Jay Glazer of FoxSports.com reported Friday evening that the New Orleans Saints and Sean Payton have agreed in principle to a contract extension.

And just like that, the NFL’s hiring season had begun.

Payton leaving always seemed like a longshot, but it’s no coincidence that the news was announced just three days before teams around the league started firing their coaches. The Saints would have been making a huge mistake if they let Payton test the open market. The one team he had most often been linked to was the Cowboys. But Glazer also reports that Jason Garrett will be back in Dallas in 2013.

Meanwhile, there figures to be some serious competition and posturing next week as nearly one-third of the league’s jobs could potentially be up for grabs.

The rumors about who could potentially replace Andy Reid continue to swirl. Albert Breer of NFL Network hears that University of Washington head coach Steve Sarkisian could be an option for the Eagles. Sarkisian has spent the last four seasons as head coach of the Huskies. Prior to that, he was an assistant with USC for seven seasons and also spent one year (2004) as the quarterbacks coach of the Oakland Raiders.

One other name we’ve written about previously in this space is Penn State’s Bill O’Brien. While it seems unlikely that O’Brien will leave Happy Valley, the door is not shut completely. Adam Caplan reports that teams have begun research on O’Brien’s contract and buyout:

This situation may go nowhere, especially based on the buyout and how much money he’ll earn over the length of the contract. However, with the dearth of quality head-coaching candidates available, it wouldn’t be surprising if some teams showed interest in O’Brien over the next week or so.

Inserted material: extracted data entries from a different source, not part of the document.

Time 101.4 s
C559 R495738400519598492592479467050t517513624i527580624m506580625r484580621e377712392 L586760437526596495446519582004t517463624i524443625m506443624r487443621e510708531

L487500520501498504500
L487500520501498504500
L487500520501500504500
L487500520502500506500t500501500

Several names to keep an eye on, and likely several openings to be announced as soon as Monday.


Reid said he’s had no discussions with Jeffrey Lurie this week.

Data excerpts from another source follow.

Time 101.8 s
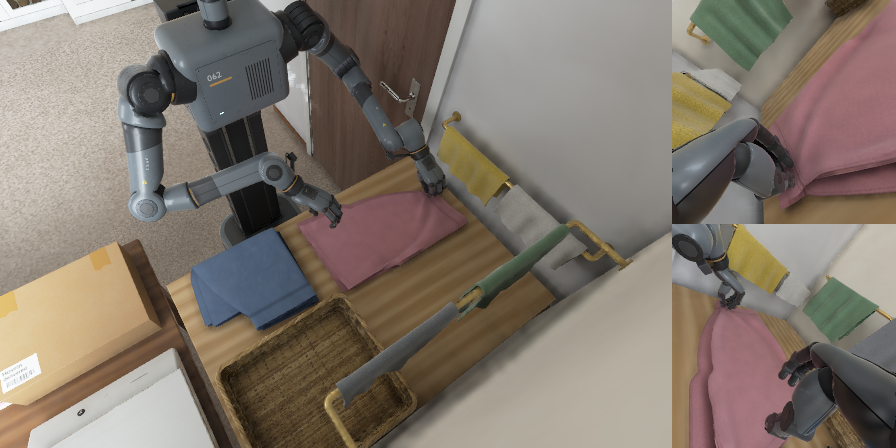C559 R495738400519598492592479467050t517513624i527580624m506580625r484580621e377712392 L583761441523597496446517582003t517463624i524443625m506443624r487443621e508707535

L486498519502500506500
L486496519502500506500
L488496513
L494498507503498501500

I felt like rambling yesterday, so the Week 17 cheat sheet offers 10 thoughts on the state of the Eagles.

The Birds’ assistant coaches also face an uncertain future, Tim writes.

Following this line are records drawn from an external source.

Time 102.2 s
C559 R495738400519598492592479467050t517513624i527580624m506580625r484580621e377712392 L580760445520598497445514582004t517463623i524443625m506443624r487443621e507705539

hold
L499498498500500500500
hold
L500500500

ESPN’s Adam Schefter offers his take on Reid:

Reid’s selection of assistant coaches contributed to his downfall. Philadelphia struggled to replace legendary defensive coordinator Jim Johnson, and when the Eagles attempted to do it with offensive line coach Juan Castillo, they created issues in other areas.

Yet with a record of 130-92-1, Reid goes down as a Philadelphia sports legend, as unappreciated as he was underrated. Reid, 54, wants to coach next season, and he undoubtedly will draw interest. But some around the league are hoping that Reid takes a year off to spend time with his family, recharge his battery, study the game and return with a passion in 2014.

One of the better national columns you’ll see on Reid, from SI.com’s Michael Rosenberg:

Reid has had 14 years to end this drought. He came achingly close. In 2005, the Eagles lost the Super Bowl to the Patriots by a field goal. Reid has taken the Eagles to five conference championship games. To understand how impressive that is, consider: Bill Belichick has made six conference championship games. Tony Dungy made three. If this were college basketball, we would say that Reid took the Eagles to five Final Fours.

And yet, Reid was never really enough for Philly. I don’t just mean his record, though lately that has not been enough. I mean him. Fans and reporters want Reid to reveal himself. They want visible passion on the sideline on Sundays and audible emotion in press conferences on Mondays. They want Rex Ryan. Or at least Buddy Ryan. Or Dick Vermeil.


No media availability as the Eagles make final preparations for Sunday’s game against the Giants.